Updated on July 27, 2012

For an Australian, one of biggest concerns about an American holiday is driving. Yes, Australians drive on the right-hand side of the car and the left-hand side of the road (or as they like to believe, the 'correct' side of the car and the 'correct' side of the road!) But there's more to driving in the USA than making sure you don't veer the car into oncoming traffic!

Driving on the left-hand side of the car

Aussies grew up watching American TV and movies, so they all know that drivers sit on the left-hand side of car in the US (unless you're one of a odd few driving a British car from across the pond). So is it nerve-wracking? For this particular Aussie, not really. My first experience driving in the US was actually pretty eventful free - the only thing that I had to keep telling myself was that the seat belt went from left to right, not right to left, and that the handbrake and gears were to my right, not my left. But generally, it's pretty straightforward. The accelerator and brake pedals (and clutch, if driving a manual/stick) are in the same format, which definitely makes life easier. One thing that is different however and may cause some confusion (2.5years living in the US and it still gets me from time to time!) is the location of the turning signal switch/blinker/indicator and the windscreen/windshield wipers. For cars in Australia (which are usually domestically made or imported from Asia), the turning signal switch/blinker/indicator is on the right side, with the windscreen/windshield wiper switch on the left. In the USA however, it's the complete opposite - the turning signal switch/blinker/indicator is on the LEFT, with the windscreen/windshield wiper on the RIGHT. An easy way to remember - if you sit on the left-hand side of the car, the turning signal switch/blinker/indicator is on the left too (and if you think about it, you use this switch more than the windscreen/windshield wiper switch). But believe me, it will take some getting used too - I can't remember the number of times I've heard the screeching of the windscreen wiper scraping against the dry glass, instead of indicating that I wanted to turn left!

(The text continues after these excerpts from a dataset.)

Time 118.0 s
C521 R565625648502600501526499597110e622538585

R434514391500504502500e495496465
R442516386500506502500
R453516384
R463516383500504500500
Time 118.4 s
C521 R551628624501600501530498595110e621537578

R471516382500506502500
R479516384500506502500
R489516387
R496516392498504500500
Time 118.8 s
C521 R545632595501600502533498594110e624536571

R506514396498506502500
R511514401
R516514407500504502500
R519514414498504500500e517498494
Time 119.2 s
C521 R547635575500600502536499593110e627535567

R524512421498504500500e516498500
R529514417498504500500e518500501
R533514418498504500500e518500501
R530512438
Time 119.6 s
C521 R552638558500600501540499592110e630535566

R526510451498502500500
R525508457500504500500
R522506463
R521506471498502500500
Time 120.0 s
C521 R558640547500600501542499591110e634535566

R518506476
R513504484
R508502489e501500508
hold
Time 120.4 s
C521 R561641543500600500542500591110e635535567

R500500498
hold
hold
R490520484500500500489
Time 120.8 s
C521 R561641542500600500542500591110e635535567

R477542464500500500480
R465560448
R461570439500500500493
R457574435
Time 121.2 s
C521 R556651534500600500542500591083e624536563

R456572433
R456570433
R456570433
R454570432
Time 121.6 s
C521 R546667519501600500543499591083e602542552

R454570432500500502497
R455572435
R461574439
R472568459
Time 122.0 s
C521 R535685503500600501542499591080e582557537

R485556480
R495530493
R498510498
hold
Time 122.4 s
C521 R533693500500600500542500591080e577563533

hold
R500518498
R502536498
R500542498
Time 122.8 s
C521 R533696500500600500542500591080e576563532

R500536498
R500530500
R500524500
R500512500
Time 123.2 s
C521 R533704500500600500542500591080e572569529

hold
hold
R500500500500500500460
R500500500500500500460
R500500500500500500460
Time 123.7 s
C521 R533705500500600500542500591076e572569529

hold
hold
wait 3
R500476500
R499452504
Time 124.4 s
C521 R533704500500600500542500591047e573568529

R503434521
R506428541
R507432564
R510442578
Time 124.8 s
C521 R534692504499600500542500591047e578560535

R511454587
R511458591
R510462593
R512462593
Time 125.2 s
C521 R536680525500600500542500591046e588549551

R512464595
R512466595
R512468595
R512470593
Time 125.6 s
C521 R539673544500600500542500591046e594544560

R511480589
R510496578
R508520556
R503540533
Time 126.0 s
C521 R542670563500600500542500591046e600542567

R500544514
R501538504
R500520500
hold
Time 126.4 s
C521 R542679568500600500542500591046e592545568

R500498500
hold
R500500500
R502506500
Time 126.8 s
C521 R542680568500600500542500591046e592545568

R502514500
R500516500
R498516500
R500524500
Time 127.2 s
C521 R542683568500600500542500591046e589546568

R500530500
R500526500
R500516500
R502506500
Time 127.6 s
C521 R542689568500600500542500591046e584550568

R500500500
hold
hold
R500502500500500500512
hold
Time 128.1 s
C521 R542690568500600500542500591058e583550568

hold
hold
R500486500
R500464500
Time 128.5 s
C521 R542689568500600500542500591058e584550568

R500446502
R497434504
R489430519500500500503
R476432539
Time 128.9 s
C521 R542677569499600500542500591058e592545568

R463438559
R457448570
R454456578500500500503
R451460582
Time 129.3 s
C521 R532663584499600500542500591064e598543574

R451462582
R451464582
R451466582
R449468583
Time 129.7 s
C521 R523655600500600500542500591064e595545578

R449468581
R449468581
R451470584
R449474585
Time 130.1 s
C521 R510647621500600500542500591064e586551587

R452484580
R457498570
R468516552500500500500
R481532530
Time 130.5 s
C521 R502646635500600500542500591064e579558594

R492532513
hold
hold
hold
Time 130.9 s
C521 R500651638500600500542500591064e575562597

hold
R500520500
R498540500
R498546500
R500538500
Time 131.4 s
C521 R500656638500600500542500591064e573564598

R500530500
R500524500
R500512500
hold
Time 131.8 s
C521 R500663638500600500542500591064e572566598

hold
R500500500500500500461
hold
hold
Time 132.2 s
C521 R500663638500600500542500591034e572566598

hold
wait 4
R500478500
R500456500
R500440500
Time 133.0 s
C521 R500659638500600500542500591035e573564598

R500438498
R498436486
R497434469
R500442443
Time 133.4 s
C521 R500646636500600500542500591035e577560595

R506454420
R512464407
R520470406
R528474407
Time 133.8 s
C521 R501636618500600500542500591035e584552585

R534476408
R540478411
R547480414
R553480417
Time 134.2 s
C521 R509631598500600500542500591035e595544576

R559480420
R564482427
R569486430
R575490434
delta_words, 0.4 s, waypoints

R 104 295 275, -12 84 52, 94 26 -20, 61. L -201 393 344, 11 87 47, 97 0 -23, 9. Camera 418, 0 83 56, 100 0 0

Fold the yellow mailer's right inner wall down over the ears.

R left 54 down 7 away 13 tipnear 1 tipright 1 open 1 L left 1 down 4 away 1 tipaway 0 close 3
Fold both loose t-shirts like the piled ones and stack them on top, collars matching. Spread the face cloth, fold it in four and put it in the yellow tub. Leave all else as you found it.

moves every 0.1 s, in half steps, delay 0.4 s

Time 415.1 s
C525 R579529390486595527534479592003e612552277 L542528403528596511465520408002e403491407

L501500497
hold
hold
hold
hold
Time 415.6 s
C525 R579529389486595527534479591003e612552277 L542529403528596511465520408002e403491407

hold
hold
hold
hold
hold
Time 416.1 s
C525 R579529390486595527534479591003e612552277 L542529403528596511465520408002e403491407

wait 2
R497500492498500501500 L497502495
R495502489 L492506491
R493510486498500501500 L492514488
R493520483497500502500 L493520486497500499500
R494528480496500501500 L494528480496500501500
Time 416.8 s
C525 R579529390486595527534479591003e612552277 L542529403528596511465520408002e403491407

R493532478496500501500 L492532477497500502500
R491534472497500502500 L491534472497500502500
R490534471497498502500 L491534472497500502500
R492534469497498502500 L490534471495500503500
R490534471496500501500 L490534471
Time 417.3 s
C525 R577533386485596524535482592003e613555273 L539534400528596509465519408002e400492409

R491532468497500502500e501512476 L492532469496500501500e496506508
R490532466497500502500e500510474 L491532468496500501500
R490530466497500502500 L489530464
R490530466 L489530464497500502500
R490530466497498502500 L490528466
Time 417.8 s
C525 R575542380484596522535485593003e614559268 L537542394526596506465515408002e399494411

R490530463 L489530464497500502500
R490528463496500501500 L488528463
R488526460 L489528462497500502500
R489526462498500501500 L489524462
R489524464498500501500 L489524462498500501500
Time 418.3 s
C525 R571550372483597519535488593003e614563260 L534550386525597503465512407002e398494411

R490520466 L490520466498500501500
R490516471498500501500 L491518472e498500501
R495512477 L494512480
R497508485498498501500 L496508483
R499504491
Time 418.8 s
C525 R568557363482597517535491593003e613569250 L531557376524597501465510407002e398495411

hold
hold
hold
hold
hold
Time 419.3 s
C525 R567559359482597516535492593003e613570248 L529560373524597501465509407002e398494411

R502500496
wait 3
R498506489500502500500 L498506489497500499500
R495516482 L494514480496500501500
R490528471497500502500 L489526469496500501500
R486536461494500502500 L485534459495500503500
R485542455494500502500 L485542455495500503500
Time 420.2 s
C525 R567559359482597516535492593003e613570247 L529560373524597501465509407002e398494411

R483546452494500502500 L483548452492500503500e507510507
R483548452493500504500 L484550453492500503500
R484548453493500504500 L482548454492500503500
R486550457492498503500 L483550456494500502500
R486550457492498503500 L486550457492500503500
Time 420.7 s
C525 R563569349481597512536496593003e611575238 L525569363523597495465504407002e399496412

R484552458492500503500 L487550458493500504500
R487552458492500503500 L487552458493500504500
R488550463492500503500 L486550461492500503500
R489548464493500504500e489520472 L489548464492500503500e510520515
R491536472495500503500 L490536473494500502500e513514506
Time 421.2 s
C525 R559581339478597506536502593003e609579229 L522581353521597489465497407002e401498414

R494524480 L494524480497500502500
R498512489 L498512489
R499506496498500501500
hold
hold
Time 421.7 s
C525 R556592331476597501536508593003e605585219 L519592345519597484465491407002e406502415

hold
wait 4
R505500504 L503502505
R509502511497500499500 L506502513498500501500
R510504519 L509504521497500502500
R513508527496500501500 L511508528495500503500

Driving on the right-hand side of the road

Always a daunting prospect for an Aussie during their first (and sometimes second and third!) visit to the USA. But again, just like driving on the left-hand side of the car, it's actually not as overwhelming as you may think. Just remember to follow the car in front (so-to-speak). Especially when you're turning onto a different road, whether at traffic lights or not. This is where most people get confused/tempted to drive onto to left-hand side of the road! A little trick I used the first time I drove on the 'other side of the road' was to literally tape the word "RIGHT" onto the dashboard so I was constantly reminded to do so! Honestly, it worked! Just remain calm, drive a little slower than you normally would (but not too slowly!) and you'll be fine!


Obviously you'll be driving on the right-hand side of the road, so you also need to change how you think about round-a-bouts. In Australia, you look to the right to see oncoming traffic and must give-way to those already in the round-a-bout/about to enter the round-a-bout from your right. In the US, it's from the left. And of course, in the US you go anti-clockwise (counter-clockwise), not clockwise - something to remember to ensure you don't have an embarrassing moment!

Seat belts

Despite what you see on TV, seat belts ARE required when either driving or being a passenger in a car. But each state is different when it comes to fines incurred for not wearing a seat belt. States fall under two categories - primary and secondary. Primary means that you can be fined (driver or passenger) for not wearing a seat belt, regardless of whether you have committed another driving offence (ie. drink driving). Secondary laws mean that you can only be fined for not wearing a seat belt if you are also being fined/charged with another offence (ie. speeding). And some states have different rules about passengers in the front seat or back seat(s). But basically, wear a seat belt. Click clack, front and back!

4-way stop signs

Personally, I hate them and don't understand why states don't just introduce round-a-bouts or give-way signs! But despite my reservations, they're still here! Basically, it's a 4-way intersection, where each direction of traffic has to obey the stop sign (in Australia, you'd probably see 2 stop signs and 2 give-way signs). Bottom line, regardless or position, the first car to their respective stop sign has the right of way. Doesn't matter the size of the car, the person driving or how fast they drive, first to the line 'wins'. It's a matter of common sense and courtesy - and sensibility!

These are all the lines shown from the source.